What happens when you mix a high-risk business unit with insufficient controls? In the case of Capital One Bank, the answer is a $390 million civil money penalty from The Financial Crimes Enforcement Network (FinCEN).

Our story begins in 2009 when the Virginia-based bank acquired two banks with 90 to 150 check cashing business customers. Capital One established a Check Cashing Group to provide banking services, including check processing.

It’s no secret that banking check cashers present a variety of compliance risks, especially when it comes to the Bank Secrecy Act (BSA) and anti-money laundering (AML). The law and consequences of violating it are clear--$25,000 per violation and a separate violation for each day the violation continues.

Related: How to Build a Strong Fair Lending & Redlining Compliance Management System

 

Meanwhile, the Office of the Comptroller of the Currency (OCC) had warned Capital One of the risks associated with banking its Check Cashing Group. Internally, the bank recognized it had “residual AML risk attributable to inadequate AML internal controls.”
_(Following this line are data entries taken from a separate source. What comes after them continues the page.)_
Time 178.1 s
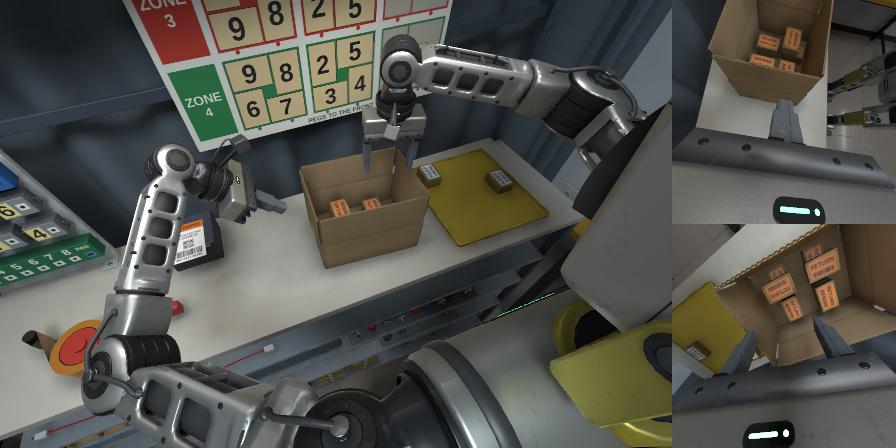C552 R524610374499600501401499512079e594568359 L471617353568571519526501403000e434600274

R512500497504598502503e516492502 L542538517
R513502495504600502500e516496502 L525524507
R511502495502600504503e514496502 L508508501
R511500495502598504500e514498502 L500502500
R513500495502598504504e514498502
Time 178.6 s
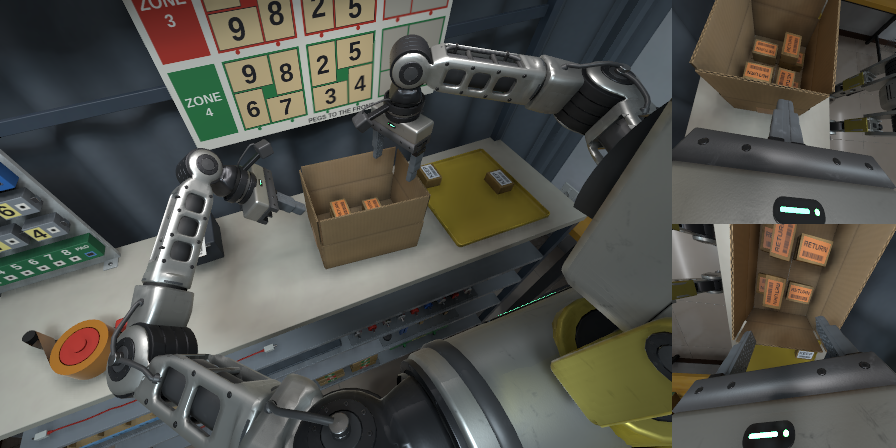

From 2009 to 2014 FinCEN found Capital One didn’t implement and maintain an effective AML program. It didn’t file timely and accurately Suspicious Activity Reports (SARs) for millions of dollars in transactions, allowing organizations related to organized crime, tax evasion, fraud to launder money into the U.S. financial system. It also didn’t file currency transaction reports (CTRs).

Capital One had hired BSA/AML officers to build a program, including policies, procedures, and controls, but FinCEN found they were inadequately, inconsistently, and inefficiently implemented. The enforcement action also mentions “technical failures” and being too quick to believe “dubious explanations” such as check cashers explaining away large transactions as them “aggressively looking to manage down excess currency.”

This happened even though Capital One was aware of the risks, knew of criminal charges against some of the customers, and its own internal assessments ranked most check cashing customers among the top 100 highest-risk customers for money laundering. 

Ultimately, close to 50,000 transactions worth over $16 billion weren’t reported.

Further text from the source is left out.